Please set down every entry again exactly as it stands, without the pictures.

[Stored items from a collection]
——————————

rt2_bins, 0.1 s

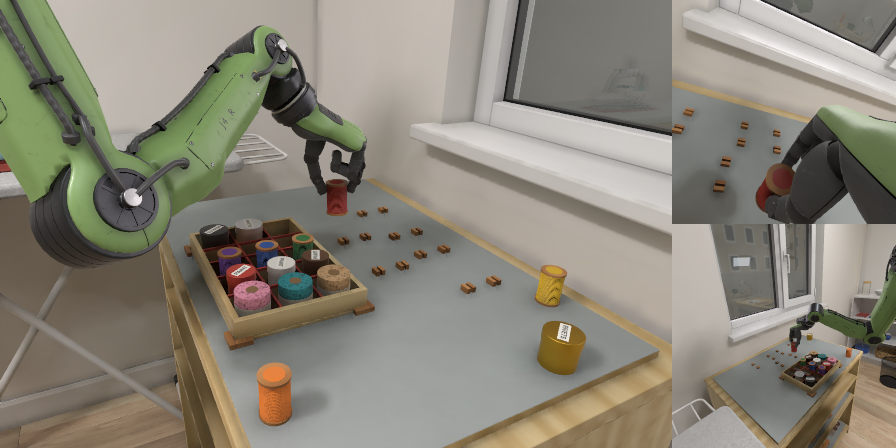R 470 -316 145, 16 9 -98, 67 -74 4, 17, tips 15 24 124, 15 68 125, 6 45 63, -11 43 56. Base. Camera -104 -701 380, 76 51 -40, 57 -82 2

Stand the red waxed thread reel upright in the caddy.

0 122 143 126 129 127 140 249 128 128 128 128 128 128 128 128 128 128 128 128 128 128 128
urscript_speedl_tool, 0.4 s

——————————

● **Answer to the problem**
rt2_bins, 0.1 s

R 470 -316 145, 16 9 -98, 67 -74 4, 17, tips 15 24 124, 15 68 125, 6 45 63, -11 43 56. Base. Camera -104 -701 380, 76 51 -40, 57 -82 2

Stand the red waxed thread reel upright in the caddy.

0 122 143 126 129 127 140 249 128 128 128 128 128 128 128 128 128 128 128 128 128 128 128
urscript_speedl_tool, 0.4 s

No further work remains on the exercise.